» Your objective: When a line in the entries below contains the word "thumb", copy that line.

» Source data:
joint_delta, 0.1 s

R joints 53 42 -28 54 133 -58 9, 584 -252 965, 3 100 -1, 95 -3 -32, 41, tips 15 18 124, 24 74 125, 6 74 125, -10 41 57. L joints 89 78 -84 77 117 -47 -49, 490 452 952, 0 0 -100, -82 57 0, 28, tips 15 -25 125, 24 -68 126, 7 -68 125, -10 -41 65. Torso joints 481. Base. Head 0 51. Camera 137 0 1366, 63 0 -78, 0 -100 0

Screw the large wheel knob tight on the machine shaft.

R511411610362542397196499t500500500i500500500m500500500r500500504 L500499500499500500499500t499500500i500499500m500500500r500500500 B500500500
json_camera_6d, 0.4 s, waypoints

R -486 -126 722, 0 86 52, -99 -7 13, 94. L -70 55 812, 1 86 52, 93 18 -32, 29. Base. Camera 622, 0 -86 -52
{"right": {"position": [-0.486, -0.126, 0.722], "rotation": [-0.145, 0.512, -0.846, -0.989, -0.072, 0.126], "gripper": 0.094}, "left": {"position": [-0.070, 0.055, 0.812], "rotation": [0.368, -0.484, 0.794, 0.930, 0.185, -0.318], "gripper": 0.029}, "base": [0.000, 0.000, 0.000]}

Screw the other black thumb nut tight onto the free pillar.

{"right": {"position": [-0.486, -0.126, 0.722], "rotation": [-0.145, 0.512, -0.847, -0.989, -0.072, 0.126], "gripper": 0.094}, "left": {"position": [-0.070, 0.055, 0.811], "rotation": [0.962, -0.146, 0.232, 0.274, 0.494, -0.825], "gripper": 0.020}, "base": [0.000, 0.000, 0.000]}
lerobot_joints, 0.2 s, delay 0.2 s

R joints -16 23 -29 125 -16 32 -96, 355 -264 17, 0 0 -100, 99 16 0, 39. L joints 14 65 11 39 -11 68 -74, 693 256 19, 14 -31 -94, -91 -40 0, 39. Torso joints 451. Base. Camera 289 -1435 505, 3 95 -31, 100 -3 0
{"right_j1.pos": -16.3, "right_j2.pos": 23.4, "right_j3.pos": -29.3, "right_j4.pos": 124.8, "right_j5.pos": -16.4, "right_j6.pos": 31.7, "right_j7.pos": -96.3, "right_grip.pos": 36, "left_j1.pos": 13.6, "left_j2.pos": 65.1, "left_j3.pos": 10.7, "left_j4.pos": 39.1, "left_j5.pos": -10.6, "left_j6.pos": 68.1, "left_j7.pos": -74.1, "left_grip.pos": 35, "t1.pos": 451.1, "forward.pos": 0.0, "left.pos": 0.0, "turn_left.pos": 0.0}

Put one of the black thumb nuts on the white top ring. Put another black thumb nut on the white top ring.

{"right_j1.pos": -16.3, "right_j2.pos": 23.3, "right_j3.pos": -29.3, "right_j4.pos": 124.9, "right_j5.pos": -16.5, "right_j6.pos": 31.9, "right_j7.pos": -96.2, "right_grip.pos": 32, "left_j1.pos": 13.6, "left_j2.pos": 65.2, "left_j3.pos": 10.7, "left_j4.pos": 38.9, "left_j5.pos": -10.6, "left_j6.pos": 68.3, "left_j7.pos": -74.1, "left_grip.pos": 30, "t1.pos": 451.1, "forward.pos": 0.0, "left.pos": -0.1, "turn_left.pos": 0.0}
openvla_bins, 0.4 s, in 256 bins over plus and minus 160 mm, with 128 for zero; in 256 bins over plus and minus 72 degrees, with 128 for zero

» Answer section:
Screw the other black thumb nut tight onto the free pillar.
Put one of the black thumb nuts on the white top ring. Put another black thumb nut on the white top ring.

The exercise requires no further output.